Başbakan atama konusunda Cumhurbaşkanı Sezer’in "takdir ve karar yetkisini Anayasa bana vermiştir" görüşünün AKP, böylece arkasından mı dolaşıyor?
Yalçınbayır "hayır" cevabını verdi. Sezer’in söylemini destekledi:
"Başbakan atama yetkisi Cumhurbaşkanı’nındır.
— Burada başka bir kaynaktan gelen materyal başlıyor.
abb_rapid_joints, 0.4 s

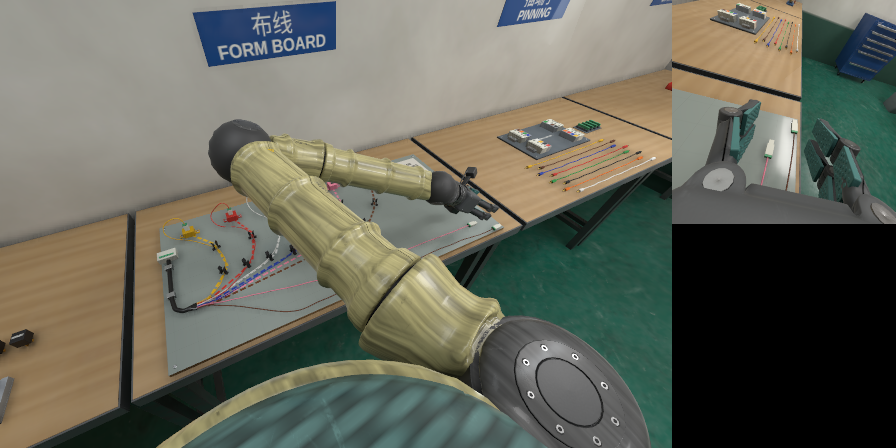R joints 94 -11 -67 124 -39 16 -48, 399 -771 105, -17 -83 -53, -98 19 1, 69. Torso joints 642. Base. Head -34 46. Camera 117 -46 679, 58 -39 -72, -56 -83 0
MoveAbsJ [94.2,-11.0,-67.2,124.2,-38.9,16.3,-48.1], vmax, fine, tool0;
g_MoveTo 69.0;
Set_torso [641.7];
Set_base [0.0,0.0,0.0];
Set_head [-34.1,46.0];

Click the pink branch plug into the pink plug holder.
Bu yetki paylaşılamaz, bölüşülemez."
Yalçınbayır, bu kesin söylemine bir de "fakat" parantezi açtı:
"Elbette, parlamento ve demokrasi geleneklerini de gözetecektir.
Yani...
Seçim sonuçlarına saygılı, güvenoyu alabilecek, TBMM’de, hatta toplumda uzlaşma oluşturacak bir isim için takdir yetkisi kullanacaktır.
Bazı durumlarda liderlerle de görüşmeler yapılmıştır.
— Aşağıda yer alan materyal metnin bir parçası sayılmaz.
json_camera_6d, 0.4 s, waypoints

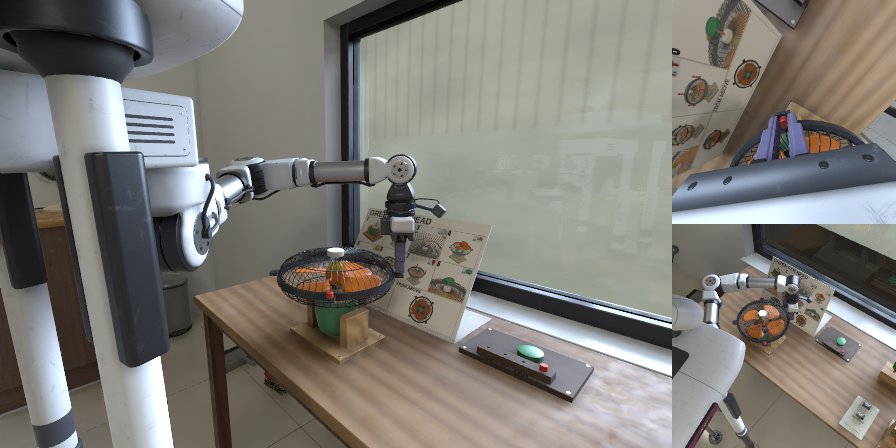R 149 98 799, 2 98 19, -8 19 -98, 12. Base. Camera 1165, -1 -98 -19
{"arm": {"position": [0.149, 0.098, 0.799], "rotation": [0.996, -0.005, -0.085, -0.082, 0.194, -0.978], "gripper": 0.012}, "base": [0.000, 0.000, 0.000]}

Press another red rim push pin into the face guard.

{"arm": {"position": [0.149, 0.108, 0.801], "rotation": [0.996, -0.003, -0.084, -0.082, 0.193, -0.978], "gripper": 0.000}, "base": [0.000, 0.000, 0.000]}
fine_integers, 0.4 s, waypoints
Cumhurbaşkanı, Hükümet kurma görevini vermeyi düşündüğü partinin lideriyle de konuşabilir.
Bu yöntemlerden hangisini uygulayacağına kendisi karar verir."
Bütün bu söylemler ciddi, demokrat, hukuk ve sorumluluk bilinci olan deneyimli bir siyasetçi fotoğrafı ortaya koyuyor.
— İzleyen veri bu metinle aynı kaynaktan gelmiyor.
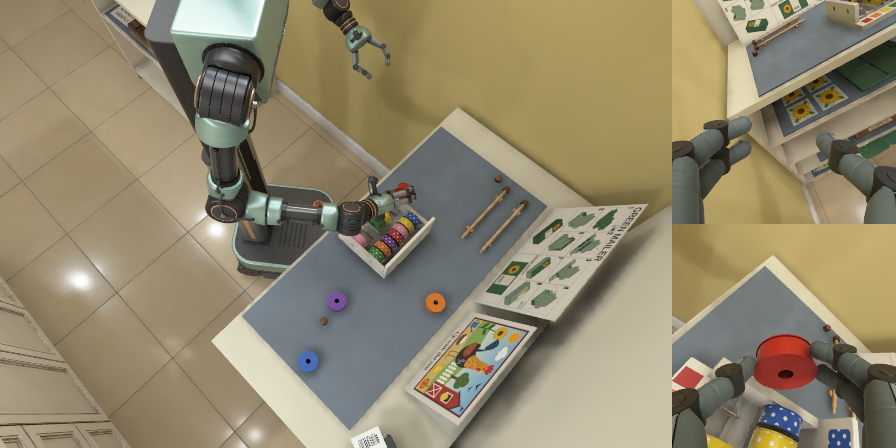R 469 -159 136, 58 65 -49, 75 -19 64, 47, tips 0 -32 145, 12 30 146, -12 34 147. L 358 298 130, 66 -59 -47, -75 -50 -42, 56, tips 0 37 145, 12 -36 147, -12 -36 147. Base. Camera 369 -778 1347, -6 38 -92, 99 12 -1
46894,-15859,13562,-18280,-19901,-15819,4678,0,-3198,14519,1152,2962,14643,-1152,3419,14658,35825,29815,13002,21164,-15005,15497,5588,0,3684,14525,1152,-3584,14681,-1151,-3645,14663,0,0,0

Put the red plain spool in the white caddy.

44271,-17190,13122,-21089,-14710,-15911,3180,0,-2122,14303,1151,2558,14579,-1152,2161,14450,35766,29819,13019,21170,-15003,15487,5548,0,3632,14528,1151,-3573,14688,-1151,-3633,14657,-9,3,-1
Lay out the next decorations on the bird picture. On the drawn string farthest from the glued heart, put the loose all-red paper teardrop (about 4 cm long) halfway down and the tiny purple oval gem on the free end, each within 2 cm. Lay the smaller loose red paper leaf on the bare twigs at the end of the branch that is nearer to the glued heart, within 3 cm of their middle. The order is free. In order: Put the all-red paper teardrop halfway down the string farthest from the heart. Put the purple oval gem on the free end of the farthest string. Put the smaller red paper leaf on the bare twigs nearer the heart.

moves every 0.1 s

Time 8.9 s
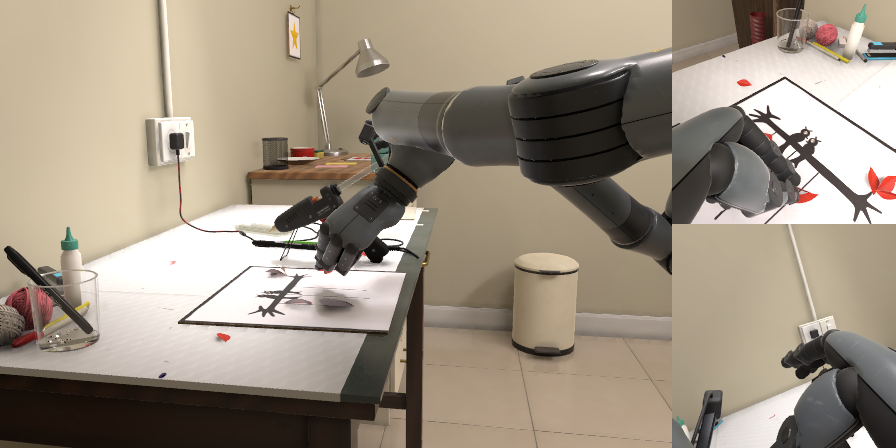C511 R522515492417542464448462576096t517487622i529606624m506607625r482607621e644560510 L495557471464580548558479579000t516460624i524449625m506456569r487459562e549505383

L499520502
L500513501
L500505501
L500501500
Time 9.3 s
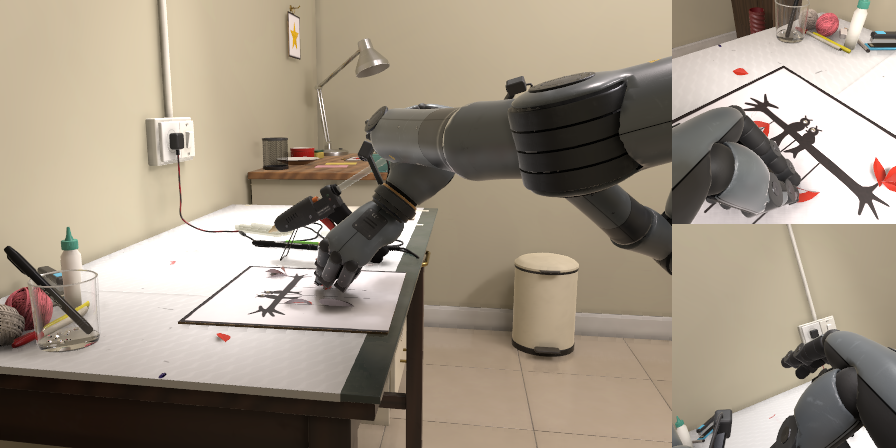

Anayasa Mahkemesi Başkanlığı yapmış, hukuk devleti ilkelerinden süzülmüş bir Cumhurbaşkanı’na "şıklık" dersi vermekten(!)... "Demek bize mesafe konulmuş" gibi jargonlardan çok farklı.
Tüzük değişikliği de işte o farkın yansıması.
Sezer, Çankaya’da liderler zirvesini topladığında, katılmayan parti genel başkanı yerine tüzüğüne göre onu temsil eden genel sekreteri davet etmişti.
Etmeyebilirdi de...
Tüzük değişikliği ile genel başkan vekilinin kurumsal hale getirilişi işte böyle Cumhurbaşkanı takdirine bırakılmış adres ilanı.
Sezer o adrese tebligat yapıp yapmamakta serbest.
Ama...
Böyle bir kurumsallık da gözetilmeyecek "katsayı" değil.
Gül, bir seçim mi?
Galiba daha eskiye uzanan bir statü...
Çünkü...
Genel başkan katılamadığı zamanlar zaten Kurucular Kurulu’na, MKYK’ya, diğer parti organlarına AKP Siyaset ve Hukuk Başkan Yardımcısı olarak Abdullah Gül başkanlık yapmakta.
Uzlaşmacı kişiliği, İngilizcesi, uluslararası kuruluşlarda parlamenter deneyimi, onu AKP içinde seçenek haline getirmişti. Bununla beraber, tüzük değişikliği olasılığında grup başkan vekilliği, - Arınç - ona değil, genel başkana bağlı olacak.
Anayasa Mahkemesi’nin tedbir ya da kesin kararıyla Erdoğan genel başkanlıktan ayrılmak zorunda kalırsa ve dönüşü "olanaksız" hale gelirse ne olacak?
AKP tüzüğü, MKYK’nın 10 gün içinde toplanarak kendi arasından bir genel başkan vekili, 45 gün içinde de Kurucular Kurulu’nun genel başkan seçmesini öngörüyor.
Gül’ün rüzgârı...
Ama...
Gene de Cumhurbaşkanı - gelenekler gereği ve tüzük değişikliği ile alanı daralsa bile - takdir yetkisine sahiptir.
Zorlamalar sistemi gerer.
.......
Not: 26 Ekim 2002’de bu köşede şöyle yazmıştım:
"Cumhurbaşkanı Sezer onun (R. T. Erdoğan’ın, işaret edeceği bir ismi hükümet kurmakla görevlendirmek gibi uzaktan kumandalı konumda mı?
Vekâleten başbakanlık, hukuk adamı Sezer tarafından Türkiye’ye layık görülür mü?"
Sorunun cevabı bir gün sonra Çankaya’daki kabulde Sezer’den geldi.